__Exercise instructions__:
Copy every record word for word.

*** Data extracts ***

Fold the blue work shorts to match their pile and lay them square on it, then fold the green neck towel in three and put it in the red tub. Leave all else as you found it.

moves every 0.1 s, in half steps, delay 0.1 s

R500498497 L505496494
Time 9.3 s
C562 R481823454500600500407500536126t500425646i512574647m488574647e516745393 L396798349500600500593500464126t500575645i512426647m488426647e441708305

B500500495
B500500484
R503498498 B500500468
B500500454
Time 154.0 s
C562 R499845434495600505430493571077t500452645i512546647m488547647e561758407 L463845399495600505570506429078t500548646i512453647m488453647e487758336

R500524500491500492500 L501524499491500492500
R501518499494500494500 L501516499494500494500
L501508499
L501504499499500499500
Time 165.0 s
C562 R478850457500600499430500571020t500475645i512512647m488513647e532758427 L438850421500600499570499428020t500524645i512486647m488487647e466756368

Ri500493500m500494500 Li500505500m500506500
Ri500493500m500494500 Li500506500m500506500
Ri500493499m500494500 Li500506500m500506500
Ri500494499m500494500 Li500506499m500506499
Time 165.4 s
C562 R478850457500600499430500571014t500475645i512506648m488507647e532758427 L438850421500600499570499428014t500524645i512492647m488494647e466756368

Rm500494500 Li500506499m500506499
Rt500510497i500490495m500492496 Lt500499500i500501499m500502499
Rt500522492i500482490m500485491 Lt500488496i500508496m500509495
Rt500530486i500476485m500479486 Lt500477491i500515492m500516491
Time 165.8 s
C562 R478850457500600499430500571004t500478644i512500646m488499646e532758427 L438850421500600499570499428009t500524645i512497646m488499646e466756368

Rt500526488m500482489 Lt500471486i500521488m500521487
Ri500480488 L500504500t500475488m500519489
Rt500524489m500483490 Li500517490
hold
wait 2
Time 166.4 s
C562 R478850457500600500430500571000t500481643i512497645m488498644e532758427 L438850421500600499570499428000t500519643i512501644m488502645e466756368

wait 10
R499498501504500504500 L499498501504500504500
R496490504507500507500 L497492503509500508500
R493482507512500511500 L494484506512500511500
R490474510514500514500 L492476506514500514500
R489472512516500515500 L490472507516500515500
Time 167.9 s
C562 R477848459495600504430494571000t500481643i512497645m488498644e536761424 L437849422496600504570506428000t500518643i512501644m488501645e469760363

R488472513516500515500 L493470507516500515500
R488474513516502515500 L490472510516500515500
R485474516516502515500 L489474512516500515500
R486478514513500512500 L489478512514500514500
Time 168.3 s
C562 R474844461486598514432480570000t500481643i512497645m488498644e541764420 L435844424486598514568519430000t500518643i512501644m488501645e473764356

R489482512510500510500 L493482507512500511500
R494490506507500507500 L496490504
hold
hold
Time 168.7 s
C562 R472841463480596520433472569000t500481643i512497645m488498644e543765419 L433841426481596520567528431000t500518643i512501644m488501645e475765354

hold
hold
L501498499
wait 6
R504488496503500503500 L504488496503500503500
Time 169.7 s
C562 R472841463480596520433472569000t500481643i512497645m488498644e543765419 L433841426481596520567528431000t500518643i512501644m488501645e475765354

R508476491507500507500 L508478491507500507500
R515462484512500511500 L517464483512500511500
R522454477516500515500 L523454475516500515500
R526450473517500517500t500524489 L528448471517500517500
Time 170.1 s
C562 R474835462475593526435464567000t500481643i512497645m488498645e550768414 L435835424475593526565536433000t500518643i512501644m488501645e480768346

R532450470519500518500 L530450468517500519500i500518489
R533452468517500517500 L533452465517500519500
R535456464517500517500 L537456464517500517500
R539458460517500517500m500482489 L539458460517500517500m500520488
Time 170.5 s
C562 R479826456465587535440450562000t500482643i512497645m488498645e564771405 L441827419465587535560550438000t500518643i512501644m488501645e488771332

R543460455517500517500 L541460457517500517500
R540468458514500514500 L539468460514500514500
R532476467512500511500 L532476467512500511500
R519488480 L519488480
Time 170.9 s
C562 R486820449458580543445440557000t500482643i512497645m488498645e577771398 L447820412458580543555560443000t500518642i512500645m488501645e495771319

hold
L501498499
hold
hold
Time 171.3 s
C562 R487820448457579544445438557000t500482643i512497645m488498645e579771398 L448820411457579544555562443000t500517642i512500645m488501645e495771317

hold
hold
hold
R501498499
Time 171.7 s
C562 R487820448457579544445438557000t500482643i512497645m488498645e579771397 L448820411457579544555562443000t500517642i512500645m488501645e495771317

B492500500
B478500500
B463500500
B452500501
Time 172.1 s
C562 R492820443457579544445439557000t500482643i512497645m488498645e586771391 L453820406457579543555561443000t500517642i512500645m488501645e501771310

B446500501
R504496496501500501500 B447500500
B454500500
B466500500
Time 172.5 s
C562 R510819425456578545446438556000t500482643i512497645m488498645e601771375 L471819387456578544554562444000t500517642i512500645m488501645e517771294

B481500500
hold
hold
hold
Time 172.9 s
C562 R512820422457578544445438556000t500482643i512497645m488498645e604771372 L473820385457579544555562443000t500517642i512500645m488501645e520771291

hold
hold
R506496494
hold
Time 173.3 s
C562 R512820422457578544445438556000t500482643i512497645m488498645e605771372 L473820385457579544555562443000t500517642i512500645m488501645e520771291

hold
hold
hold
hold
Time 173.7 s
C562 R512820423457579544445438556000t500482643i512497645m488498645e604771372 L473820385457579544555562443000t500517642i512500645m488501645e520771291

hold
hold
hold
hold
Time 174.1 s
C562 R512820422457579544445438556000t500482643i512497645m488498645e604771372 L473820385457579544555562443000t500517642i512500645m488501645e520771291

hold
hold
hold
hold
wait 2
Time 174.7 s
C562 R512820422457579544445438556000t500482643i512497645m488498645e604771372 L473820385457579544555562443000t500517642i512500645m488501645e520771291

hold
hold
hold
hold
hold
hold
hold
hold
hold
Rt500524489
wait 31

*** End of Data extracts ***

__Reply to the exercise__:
Fold the blue work shorts to match their pile and lay them square on it, then fold the green neck towel in three and put it in the red tub. Leave all else as you found it.

moves every 0.1 s, in half steps, delay 0.1 s

R500498497 L505496494
Time 9.3 s
C562 R481823454500600500407500536126t500425646i512574647m488574647e516745393 L396798349500600500593500464126t500575645i512426647m488426647e441708305

B500500495
B500500484
R503498498 B500500468
B500500454
Time 154.0 s
C562 R499845434495600505430493571077t500452645i512546647m488547647e561758407 L463845399495600505570506429078t500548646i512453647m488453647e487758336

R500524500491500492500 L501524499491500492500
R501518499494500494500 L501516499494500494500
L501508499
L501504499499500499500
Time 165.0 s
C562 R478850457500600499430500571020t500475645i512512647m488513647e532758427 L438850421500600499570499428020t500524645i512486647m488487647e466756368

Ri500493500m500494500 Li500505500m500506500
Ri500493500m500494500 Li500506500m500506500
Ri500493499m500494500 Li500506500m500506500
Ri500494499m500494500 Li500506499m500506499
Time 165.4 s
C562 R478850457500600499430500571014t500475645i512506648m488507647e532758427 L438850421500600499570499428014t500524645i512492647m488494647e466756368

Rm500494500 Li500506499m500506499
Rt500510497i500490495m500492496 Lt500499500i500501499m500502499
Rt500522492i500482490m500485491 Lt500488496i500508496m500509495
Rt500530486i500476485m500479486 Lt500477491i500515492m500516491
Time 165.8 s
C562 R478850457500600499430500571004t500478644i512500646m488499646e532758427 L438850421500600499570499428009t500524645i512497646m488499646e466756368

Rt500526488m500482489 Lt500471486i500521488m500521487
Ri500480488 L500504500t500475488m500519489
Rt500524489m500483490 Li500517490
hold
wait 2
Time 166.4 s
C562 R478850457500600500430500571000t500481643i512497645m488498644e532758427 L438850421500600499570499428000t500519643i512501644m488502645e466756368

wait 10
R499498501504500504500 L499498501504500504500
R496490504507500507500 L497492503509500508500
R493482507512500511500 L494484506512500511500
R490474510514500514500 L492476506514500514500
R489472512516500515500 L490472507516500515500
Time 167.9 s
C562 R477848459495600504430494571000t500481643i512497645m488498644e536761424 L437849422496600504570506428000t500518643i512501644m488501645e469760363

R488472513516500515500 L493470507516500515500
R488474513516502515500 L490472510516500515500
R485474516516502515500 L489474512516500515500
R486478514513500512500 L489478512514500514500
Time 168.3 s
C562 R474844461486598514432480570000t500481643i512497645m488498644e541764420 L435844424486598514568519430000t500518643i512501644m488501645e473764356

R489482512510500510500 L493482507512500511500
R494490506507500507500 L496490504
hold
hold
Time 168.7 s
C562 R472841463480596520433472569000t500481643i512497645m488498644e543765419 L433841426481596520567528431000t500518643i512501644m488501645e475765354

hold
hold
L501498499
wait 6
R504488496503500503500 L504488496503500503500
Time 169.7 s
C562 R472841463480596520433472569000t500481643i512497645m488498644e543765419 L433841426481596520567528431000t500518643i512501644m488501645e475765354

R508476491507500507500 L508478491507500507500
R515462484512500511500 L517464483512500511500
R522454477516500515500 L523454475516500515500
R526450473517500517500t500524489 L528448471517500517500
Time 170.1 s
C562 R474835462475593526435464567000t500481643i512497645m488498645e550768414 L435835424475593526565536433000t500518643i512501644m488501645e480768346

R532450470519500518500 L530450468517500519500i500518489
R533452468517500517500 L533452465517500519500
R535456464517500517500 L537456464517500517500
R539458460517500517500m500482489 L539458460517500517500m500520488
Time 170.5 s
C562 R479826456465587535440450562000t500482643i512497645m488498645e564771405 L441827419465587535560550438000t500518643i512501644m488501645e488771332

R543460455517500517500 L541460457517500517500
R540468458514500514500 L539468460514500514500
R532476467512500511500 L532476467512500511500
R519488480 L519488480
Time 170.9 s
C562 R486820449458580543445440557000t500482643i512497645m488498645e577771398 L447820412458580543555560443000t500518642i512500645m488501645e495771319

hold
L501498499
hold
hold
Time 171.3 s
C562 R487820448457579544445438557000t500482643i512497645m488498645e579771398 L448820411457579544555562443000t500517642i512500645m488501645e495771317

hold
hold
hold
R501498499
Time 171.7 s
C562 R487820448457579544445438557000t500482643i512497645m488498645e579771397 L448820411457579544555562443000t500517642i512500645m488501645e495771317

B492500500
B478500500
B463500500
B452500501
Time 172.1 s
C562 R492820443457579544445439557000t500482643i512497645m488498645e586771391 L453820406457579543555561443000t500517642i512500645m488501645e501771310

B446500501
R504496496501500501500 B447500500
B454500500
B466500500
Time 172.5 s
C562 R510819425456578545446438556000t500482643i512497645m488498645e601771375 L471819387456578544554562444000t500517642i512500645m488501645e517771294

B481500500
hold
hold
hold
Time 172.9 s
C562 R512820422457578544445438556000t500482643i512497645m488498645e604771372 L473820385457579544555562443000t500517642i512500645m488501645e520771291

hold
hold
R506496494
hold
Time 173.3 s
C562 R512820422457578544445438556000t500482643i512497645m488498645e605771372 L473820385457579544555562443000t500517642i512500645m488501645e520771291

hold
hold
hold
hold
Time 173.7 s
C562 R512820423457579544445438556000t500482643i512497645m488498645e604771372 L473820385457579544555562443000t500517642i512500645m488501645e520771291

hold
hold
hold
hold
Time 174.1 s
C562 R512820422457579544445438556000t500482643i512497645m488498645e604771372 L473820385457579544555562443000t500517642i512500645m488501645e520771291

hold
hold
hold
hold
wait 2
Time 174.7 s
C562 R512820422457579544445438556000t500482643i512497645m488498645e604771372 L473820385457579544555562443000t500517642i512500645m488501645e520771291

hold
hold
hold
hold
hold
hold
hold
hold
hold
Rt500524489
wait 31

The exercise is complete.